Why it matters: - Lozen Advisory is targeting a core board-level problem: AI tools can shape decisions without leaving clear human accountability. - The standard is meant to help companies prove who authorized, supervised, reviewed, stopped, or documented AI-assisted work. - The issue matters across HR, finance, IT, customer-facing systems, and security-sensitive workflows where agentic AI can blur ownership.

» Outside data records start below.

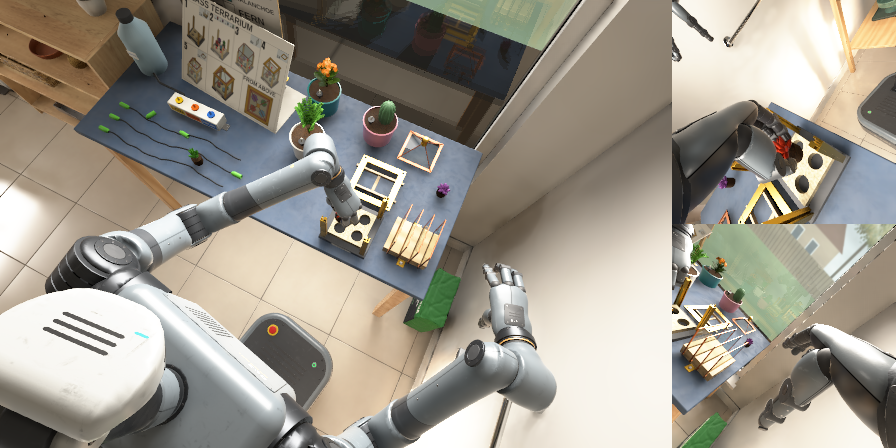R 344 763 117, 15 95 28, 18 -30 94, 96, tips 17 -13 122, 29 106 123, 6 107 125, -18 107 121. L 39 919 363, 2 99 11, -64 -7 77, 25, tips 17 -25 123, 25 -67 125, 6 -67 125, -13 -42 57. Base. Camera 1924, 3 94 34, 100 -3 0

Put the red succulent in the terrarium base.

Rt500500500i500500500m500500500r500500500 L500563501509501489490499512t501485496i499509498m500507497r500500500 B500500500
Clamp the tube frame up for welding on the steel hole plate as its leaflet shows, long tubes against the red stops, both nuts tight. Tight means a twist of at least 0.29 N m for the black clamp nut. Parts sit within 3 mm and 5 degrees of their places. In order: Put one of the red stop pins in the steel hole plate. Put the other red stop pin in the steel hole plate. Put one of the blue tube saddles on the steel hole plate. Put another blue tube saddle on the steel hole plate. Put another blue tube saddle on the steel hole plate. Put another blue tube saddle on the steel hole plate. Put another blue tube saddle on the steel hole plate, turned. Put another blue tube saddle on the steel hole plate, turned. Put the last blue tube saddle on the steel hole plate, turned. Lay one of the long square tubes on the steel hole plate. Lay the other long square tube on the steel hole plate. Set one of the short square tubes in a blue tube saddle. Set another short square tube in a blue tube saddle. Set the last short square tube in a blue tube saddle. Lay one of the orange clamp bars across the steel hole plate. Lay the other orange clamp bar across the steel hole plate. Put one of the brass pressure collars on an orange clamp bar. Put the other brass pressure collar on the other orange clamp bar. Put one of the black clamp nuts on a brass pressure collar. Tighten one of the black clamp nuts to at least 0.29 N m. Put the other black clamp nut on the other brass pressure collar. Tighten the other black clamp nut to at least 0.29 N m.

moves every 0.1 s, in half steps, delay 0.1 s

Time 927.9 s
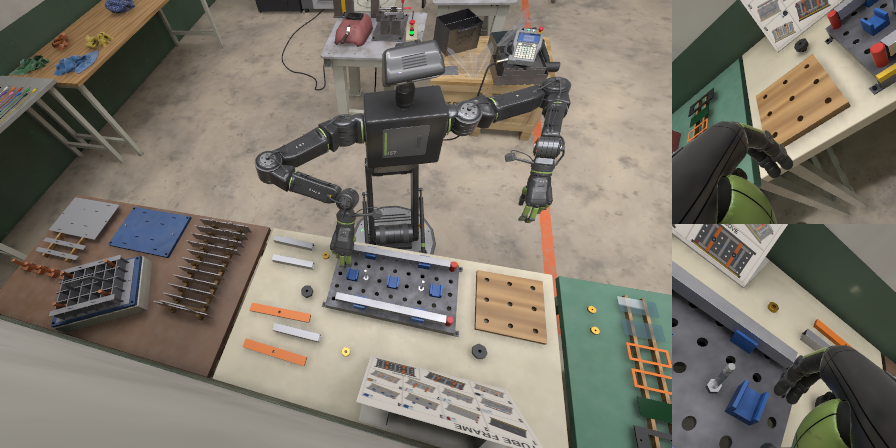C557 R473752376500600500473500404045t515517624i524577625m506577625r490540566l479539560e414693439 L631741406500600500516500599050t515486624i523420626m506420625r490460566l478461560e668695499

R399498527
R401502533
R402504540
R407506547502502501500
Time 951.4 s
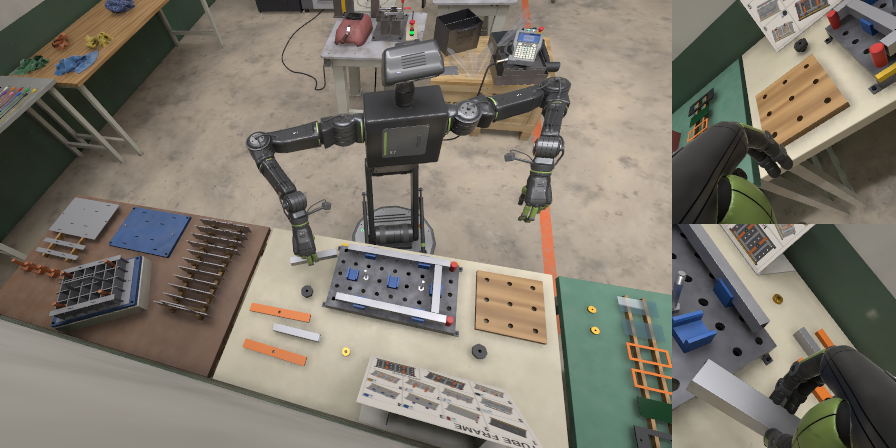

What happened: - Lozen Advisory announced the publication of The Name Standard℠ on July 14, 2026. - The standard sits within the firm’s Disclosure-Independent Governance℠ methodology. - The framework is designed to help corporate boards and executive teams evaluate whether AI-assisted decisions remain traceable to a responsible human or institutional actor. - Founder Akilah E. Kamaria said the standard decouples technology ownership from human accountability. - Lozen Advisory also introduced a private executive briefing called When AI Reaches the C-Suite through ExecutiveAISkills.com.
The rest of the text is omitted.